5 Ways to Choose the Right Dentures for You

Most people know that dentures are false teeth that can be used to replace missing natural teeth, but did you realize that there are multiple types of dentures? If you want to replace one or more teeth missing due to gum disease, tooth decay, or facial injuries, you should take the time to learn about your options before deciding what type of dentures to request. 

While all dentures are designed to make it easier to eat and speak regularly, they’re not all ideal for every situation. You can find five ways to choose the right dentures for you below that will help to ensure a perfect fit every time.

1. Learn About Your Options

There are many types of dentures, but you may not be a good candidate for all of them. The first step towards deciding what type of tooth restoration will work best for you is to learn about your options. They include:

Complete Dentures

Also known as full dentures, complete dentures are removable prostheses designed to replace an entire bottom or top arch. Complete dentures are a good fit for some people, such as elderly patients and younger patients who have lost all of their teeth as a result of severe tooth decay or acute injuries. However, most dentists consider them a last resort because full dentures do not prevent bone shrinkage and they can cause bite issues and speech impediments.

Fixed Partial Dentures

Referred to by some as implant-supported bridges, fixed partial dentures (FPDs) use a patient’s existing teeth as abutments, providing support for the prosthesis. FPDs are stronger and more secure than removable dentures, so they provide a better bite, improved aesthetics, and longer protection for your teeth and gums. Unfortunately, they’re also more expensive than removable partial dentures and the abutments used to fix them into place will be at higher risk of tooth decay.

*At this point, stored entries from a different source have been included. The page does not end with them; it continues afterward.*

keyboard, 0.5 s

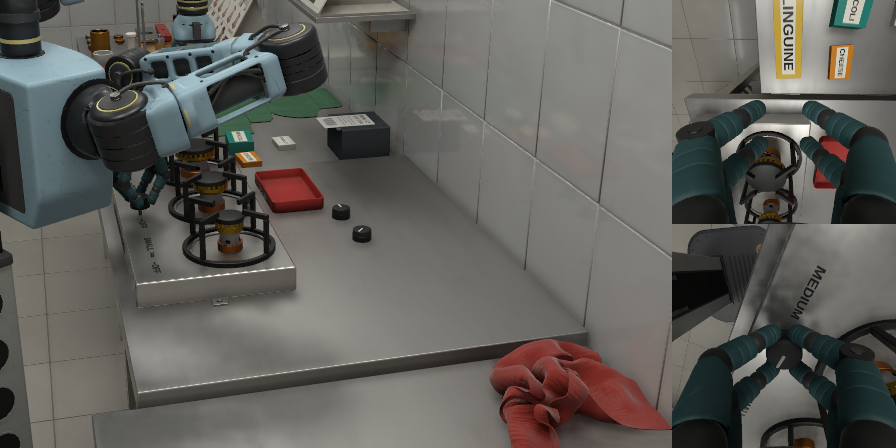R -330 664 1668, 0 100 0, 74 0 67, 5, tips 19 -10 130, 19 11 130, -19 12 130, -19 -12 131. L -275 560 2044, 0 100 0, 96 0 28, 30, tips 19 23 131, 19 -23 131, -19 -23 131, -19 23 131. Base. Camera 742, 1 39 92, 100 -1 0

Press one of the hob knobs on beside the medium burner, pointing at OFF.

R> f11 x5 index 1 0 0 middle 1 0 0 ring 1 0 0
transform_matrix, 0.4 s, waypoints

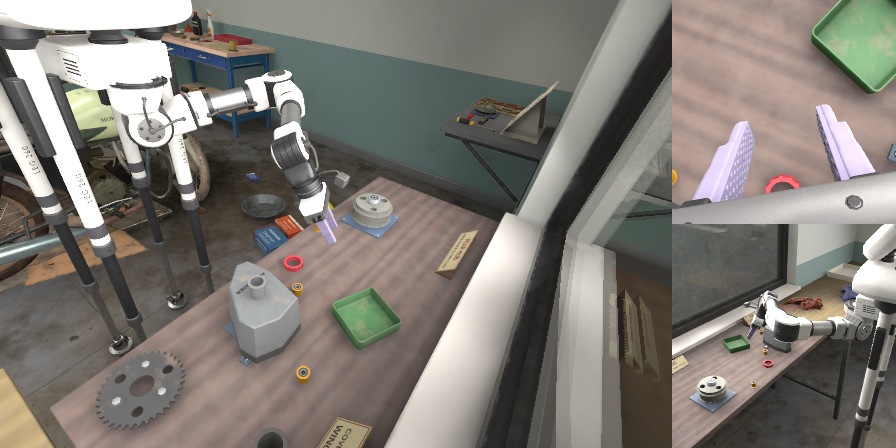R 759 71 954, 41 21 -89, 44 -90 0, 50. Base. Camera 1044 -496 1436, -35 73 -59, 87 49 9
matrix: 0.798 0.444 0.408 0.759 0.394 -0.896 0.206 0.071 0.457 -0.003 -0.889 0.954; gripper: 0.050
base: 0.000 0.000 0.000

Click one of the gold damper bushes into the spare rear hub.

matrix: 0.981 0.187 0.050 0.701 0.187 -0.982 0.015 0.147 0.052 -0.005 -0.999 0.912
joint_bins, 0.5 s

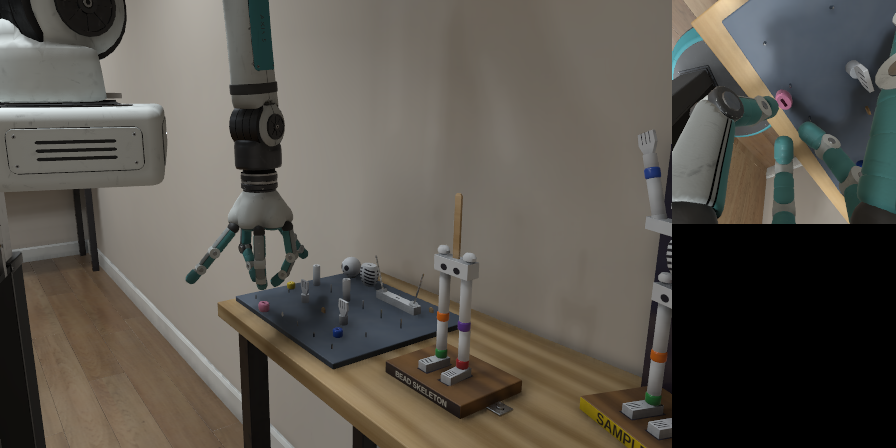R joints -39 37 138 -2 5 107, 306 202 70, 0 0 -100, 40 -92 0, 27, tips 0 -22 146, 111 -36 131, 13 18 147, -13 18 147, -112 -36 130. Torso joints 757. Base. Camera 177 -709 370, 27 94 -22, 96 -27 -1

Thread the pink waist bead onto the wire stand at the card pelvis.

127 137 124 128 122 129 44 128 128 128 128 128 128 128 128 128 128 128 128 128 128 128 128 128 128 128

Removable Partial Dentures

Removable partial dentures (RPDs) are commonly recommended to patients who are not good candidates for implant-supported bridges. If you choose RPDs, you could get either a cast partial denture or an acrylic partial denture at your initial appointment. Acrylic partial dentures are only considered a temporary solution, though, because long-term use can cause gum recession.

Implant-Retained Dentures

Also called overdentures, implant-retained dentures use dental implants as abutments instead of natural teeth. They’re designed to replace multiple teeth or entire arches and offer greater stability than traditional full and partial removable dentures. Not all patients are good candidates for implant-retained dentures, though, as the metal posts used as abutments can only be inserted into healthy jawbones.

Same-Day Dentures

Same-day dentures are temporary prostheses used to replace a patient’s teeth immediately after extraction until the gums can heal. Both conventional immediate dentures and interim immediate dentures should only be worn for short periods while waiting to implement more permanent solutions.

2. Consider Allergies

Some people suffer from allergies to the metals and acrylic agents used in many types of dentures. If you fall into this category, you’ll have to make sure your fixed removable dental prostheses do not contain materials that could irritate your gums or trigger an allergic reaction. Ask your dentist about flexible dentures.

3. Understand Your Needs

Once you’ve familiarized yourself with the different types of dentures out there and have determined whether any of them can be ruled out immediately due to allergies, you should take the time to evaluate your unique needs and preferences. Before your consultation, you’ll want to figure out:

  • How many teeth the dentures will replace.
  • How soon you need the new dentures.
  • How much maintenance you’re willing to undertake to keep your dentures clean and in good shape.
  • Whether you would prefer fixed or removable dentures.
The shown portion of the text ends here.